L’avantage, avec les voyages en Absurdie, c’est qu’ils n’exigent
aucun passeport et aucun déplacement. En fait, comme une sorte de double peau,
l’Absurdie recouvre avec exactitude le territoire de ce qui fut la France. J’en
ai eu une nouvelle preuve ce matin.
Depuis jeudi, j’étais privé de téléphone fixe (la privation
de portable étant ancienne et permanente, faute de réseau). Pas de tonalité, rien qu’une
affreuse friture. Le problème s’était déjà posé il y a quelques années, en
moins grave toutefois vu que la friture rendait simplement toute conversation quasi-inaudible.
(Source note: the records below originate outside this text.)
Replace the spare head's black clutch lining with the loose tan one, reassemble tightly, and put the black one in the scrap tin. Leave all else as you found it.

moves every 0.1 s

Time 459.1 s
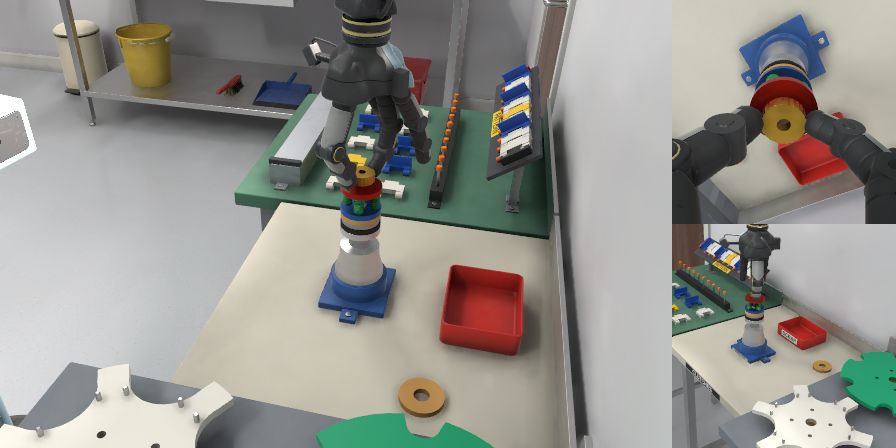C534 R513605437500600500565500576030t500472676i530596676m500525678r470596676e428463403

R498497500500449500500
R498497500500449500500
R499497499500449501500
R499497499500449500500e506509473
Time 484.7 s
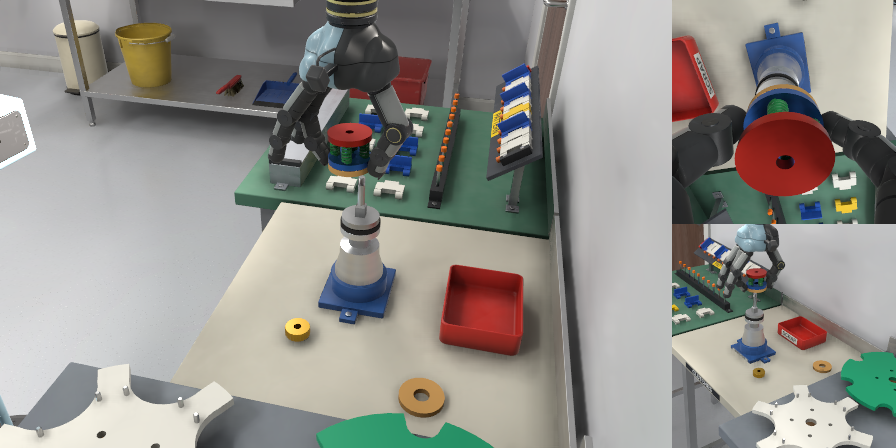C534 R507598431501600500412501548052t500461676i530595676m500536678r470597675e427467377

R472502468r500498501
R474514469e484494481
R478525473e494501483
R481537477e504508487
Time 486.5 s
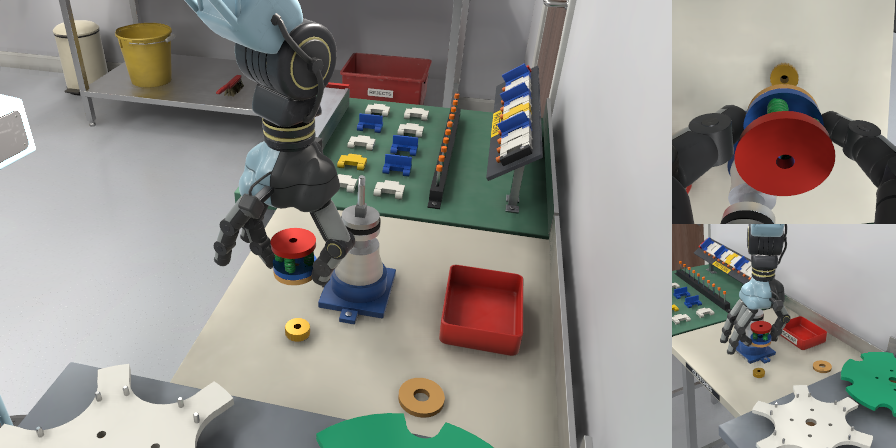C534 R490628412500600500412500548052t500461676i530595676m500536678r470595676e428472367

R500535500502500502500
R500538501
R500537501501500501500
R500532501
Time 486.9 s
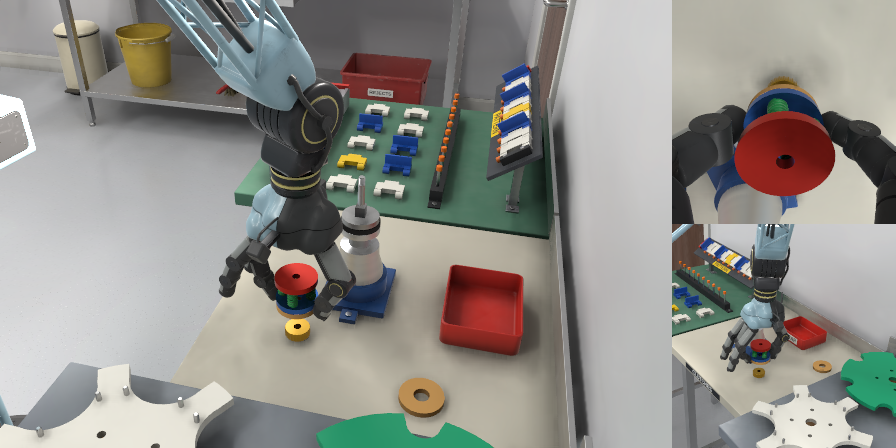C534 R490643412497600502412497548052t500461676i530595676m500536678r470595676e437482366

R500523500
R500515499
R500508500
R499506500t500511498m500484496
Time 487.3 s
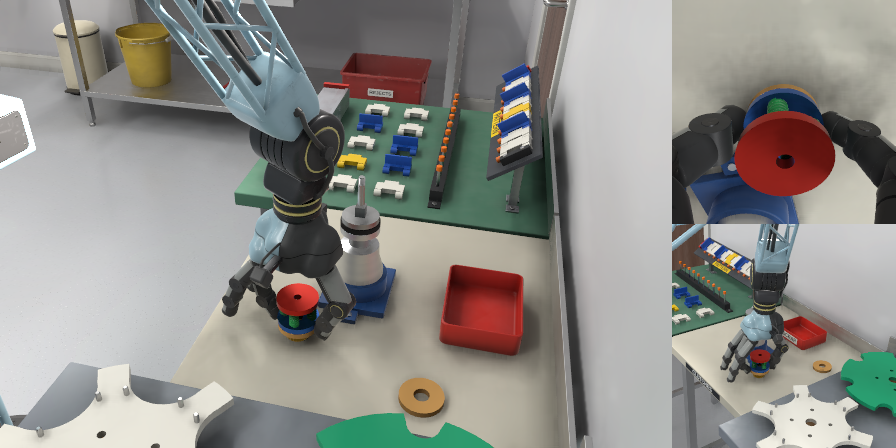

Le monsieur de France Télécom était venu et avait changé la partie du câble
endommagée. Pourquoi pas le câble en entier ? Eh bien parce que pour ce
faire il lui eût fallu percer un trou en haut de ma porte d’entrée, ce que sa
déontologie ou sa non-habilitation en tant que perceur de haut de porte en bois
(la porte était alors en bois) lui interdisait formellement. Il était plus que
probable que le restant du câble, tout aussi vieux finirait par se montrer à
son tour défaillant mais, que voulez-vous, quand on ne peut pas, on ne peut
pas.
Ce matin donc, je vis arriver un beau camion tout neuf doté
d’une jolie nacelle piloté par le technicien censé savoir dûment accompagné de
son arpète. A part à regarder son chef travailler, je n’ai pas bien saisi à
quoi servait l’arpète. Il faut croire que parcourir les collines embrumées
provoque une neurasthénie que seule la compagnie d’un homme jeune et gaillard
peut tempérer…
Aux commandes de la nacelle le brave technicien commença par
vérifier que jusqu’au poteau d’où partait le câble menant à la maison la ligne
fonctionnait. C’était le cas. C’est là
que les choses se compliquèrent car il m’avoua ne pas pouvoir vérifier la ligne
plus avant, n’étant pas en possession d’une échelle et son camion ne pouvant s’aventurer
sur la pelouse. « Qu’à cela ne tienne, lui dis-je, innocent que j’étais, j’en
ai une d’échelle ! Une échelle de toute beauté, une échelle comme je
souhaite à tous d’en avoir ! » Que
n’avais-je pas dit là. L’homme me jeta ce regard apitoyé que réserve l’initié à
l’ignorant. « Je ne peux pas monter sur VOTRE échelle, au cas où surviendrait un
accident, je ne serais pas couvert ! » Je ne pus me retenir de lui
signaler à quel point ce règlement était absurde. Il n’alla pas jusqu’à en
convenir, arguant de questions de sécurité. Il faudrait, pour inspecter le
reste faire venir une autre équipe munie d’une Échelle appropriée.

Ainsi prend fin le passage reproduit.